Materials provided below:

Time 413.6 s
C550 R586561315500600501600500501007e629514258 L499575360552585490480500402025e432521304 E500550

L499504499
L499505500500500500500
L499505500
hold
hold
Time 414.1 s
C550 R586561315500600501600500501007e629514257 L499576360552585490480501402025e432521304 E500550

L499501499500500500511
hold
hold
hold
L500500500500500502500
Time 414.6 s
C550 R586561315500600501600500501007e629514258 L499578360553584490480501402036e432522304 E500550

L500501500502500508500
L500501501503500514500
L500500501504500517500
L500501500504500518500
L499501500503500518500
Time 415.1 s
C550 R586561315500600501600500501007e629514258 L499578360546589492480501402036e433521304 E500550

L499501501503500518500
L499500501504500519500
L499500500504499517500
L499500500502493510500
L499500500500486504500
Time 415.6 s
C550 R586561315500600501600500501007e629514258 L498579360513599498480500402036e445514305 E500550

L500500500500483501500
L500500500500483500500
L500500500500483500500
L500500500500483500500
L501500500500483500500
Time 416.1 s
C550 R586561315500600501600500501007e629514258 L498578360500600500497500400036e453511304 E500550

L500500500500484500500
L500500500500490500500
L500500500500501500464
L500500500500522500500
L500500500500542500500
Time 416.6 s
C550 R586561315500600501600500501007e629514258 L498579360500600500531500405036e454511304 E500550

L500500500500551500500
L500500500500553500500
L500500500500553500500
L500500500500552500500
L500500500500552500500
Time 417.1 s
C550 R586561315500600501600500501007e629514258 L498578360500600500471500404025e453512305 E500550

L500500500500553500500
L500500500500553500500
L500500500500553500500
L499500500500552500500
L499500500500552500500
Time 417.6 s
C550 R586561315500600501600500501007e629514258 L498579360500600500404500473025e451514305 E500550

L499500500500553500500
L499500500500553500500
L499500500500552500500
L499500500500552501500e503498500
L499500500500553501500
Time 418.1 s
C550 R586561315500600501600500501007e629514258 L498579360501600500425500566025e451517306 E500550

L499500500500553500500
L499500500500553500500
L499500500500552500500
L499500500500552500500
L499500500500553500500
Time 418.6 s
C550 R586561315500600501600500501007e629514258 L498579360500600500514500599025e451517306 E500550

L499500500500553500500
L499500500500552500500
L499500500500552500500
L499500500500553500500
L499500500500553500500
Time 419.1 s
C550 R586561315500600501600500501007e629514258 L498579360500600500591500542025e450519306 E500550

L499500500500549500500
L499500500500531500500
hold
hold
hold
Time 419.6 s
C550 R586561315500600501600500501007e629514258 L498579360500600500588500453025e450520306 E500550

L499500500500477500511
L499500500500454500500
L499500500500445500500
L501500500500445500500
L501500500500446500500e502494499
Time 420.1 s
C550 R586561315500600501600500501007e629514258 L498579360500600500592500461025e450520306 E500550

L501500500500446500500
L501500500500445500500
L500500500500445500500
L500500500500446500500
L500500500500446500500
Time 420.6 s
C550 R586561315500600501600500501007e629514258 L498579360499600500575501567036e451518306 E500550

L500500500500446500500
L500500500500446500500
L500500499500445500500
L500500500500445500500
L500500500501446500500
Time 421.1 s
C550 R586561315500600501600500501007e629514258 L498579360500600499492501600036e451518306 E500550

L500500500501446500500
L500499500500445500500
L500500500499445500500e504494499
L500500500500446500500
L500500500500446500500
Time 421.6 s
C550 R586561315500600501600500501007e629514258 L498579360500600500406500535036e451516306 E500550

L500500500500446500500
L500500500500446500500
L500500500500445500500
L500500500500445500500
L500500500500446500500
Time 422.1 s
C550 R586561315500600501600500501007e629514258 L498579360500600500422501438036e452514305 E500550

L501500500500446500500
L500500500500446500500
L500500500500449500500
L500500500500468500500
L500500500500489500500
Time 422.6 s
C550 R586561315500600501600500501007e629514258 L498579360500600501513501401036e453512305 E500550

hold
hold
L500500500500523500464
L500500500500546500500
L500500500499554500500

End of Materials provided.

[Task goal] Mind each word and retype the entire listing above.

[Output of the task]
Time 413.6 s
C550 R586561315500600501600500501007e629514258 L499575360552585490480500402025e432521304 E500550

L499504499
L499505500500500500500
L499505500
hold
hold
Time 414.1 s
C550 R586561315500600501600500501007e629514257 L499576360552585490480501402025e432521304 E500550

L499501499500500500511
hold
hold
hold
L500500500500500502500
Time 414.6 s
C550 R586561315500600501600500501007e629514258 L499578360553584490480501402036e432522304 E500550

L500501500502500508500
L500501501503500514500
L500500501504500517500
L500501500504500518500
L499501500503500518500
Time 415.1 s
C550 R586561315500600501600500501007e629514258 L499578360546589492480501402036e433521304 E500550

L499501501503500518500
L499500501504500519500
L499500500504499517500
L499500500502493510500
L499500500500486504500
Time 415.6 s
C550 R586561315500600501600500501007e629514258 L498579360513599498480500402036e445514305 E500550

L500500500500483501500
L500500500500483500500
L500500500500483500500
L500500500500483500500
L501500500500483500500
Time 416.1 s
C550 R586561315500600501600500501007e629514258 L498578360500600500497500400036e453511304 E500550

L500500500500484500500
L500500500500490500500
L500500500500501500464
L500500500500522500500
L500500500500542500500
Time 416.6 s
C550 R586561315500600501600500501007e629514258 L498579360500600500531500405036e454511304 E500550

L500500500500551500500
L500500500500553500500
L500500500500553500500
L500500500500552500500
L500500500500552500500
Time 417.1 s
C550 R586561315500600501600500501007e629514258 L498578360500600500471500404025e453512305 E500550

L500500500500553500500
L500500500500553500500
L500500500500553500500
L499500500500552500500
L499500500500552500500
Time 417.6 s
C550 R586561315500600501600500501007e629514258 L498579360500600500404500473025e451514305 E500550

L499500500500553500500
L499500500500553500500
L499500500500552500500
L499500500500552501500e503498500
L499500500500553501500
Time 418.1 s
C550 R586561315500600501600500501007e629514258 L498579360501600500425500566025e451517306 E500550

L499500500500553500500
L499500500500553500500
L499500500500552500500
L499500500500552500500
L499500500500553500500
Time 418.6 s
C550 R586561315500600501600500501007e629514258 L498579360500600500514500599025e451517306 E500550

L499500500500553500500
L499500500500552500500
L499500500500552500500
L499500500500553500500
L499500500500553500500
Time 419.1 s
C550 R586561315500600501600500501007e629514258 L498579360500600500591500542025e450519306 E500550

L499500500500549500500
L499500500500531500500
hold
hold
hold
Time 419.6 s
C550 R586561315500600501600500501007e629514258 L498579360500600500588500453025e450520306 E500550

L499500500500477500511
L499500500500454500500
L499500500500445500500
L501500500500445500500
L501500500500446500500e502494499
Time 420.1 s
C550 R586561315500600501600500501007e629514258 L498579360500600500592500461025e450520306 E500550

L501500500500446500500
L501500500500445500500
L500500500500445500500
L500500500500446500500
L500500500500446500500
Time 420.6 s
C550 R586561315500600501600500501007e629514258 L498579360499600500575501567036e451518306 E500550

L500500500500446500500
L500500500500446500500
L500500499500445500500
L500500500500445500500
L500500500501446500500
Time 421.1 s
C550 R586561315500600501600500501007e629514258 L498579360500600499492501600036e451518306 E500550

L500500500501446500500
L500499500500445500500
L500500500499445500500e504494499
L500500500500446500500
L500500500500446500500
Time 421.6 s
C550 R586561315500600501600500501007e629514258 L498579360500600500406500535036e451516306 E500550

L500500500500446500500
L500500500500446500500
L500500500500445500500
L500500500500445500500
L500500500500446500500
Time 422.1 s
C550 R586561315500600501600500501007e629514258 L498579360500600500422501438036e452514305 E500550

L501500500500446500500
L500500500500446500500
L500500500500449500500
L500500500500468500500
L500500500500489500500
Time 422.6 s
C550 R586561315500600501600500501007e629514258 L498579360500600501513501401036e453512305 E500550

hold
hold
L500500500500523500464
L500500500500546500500
L500500500499554500500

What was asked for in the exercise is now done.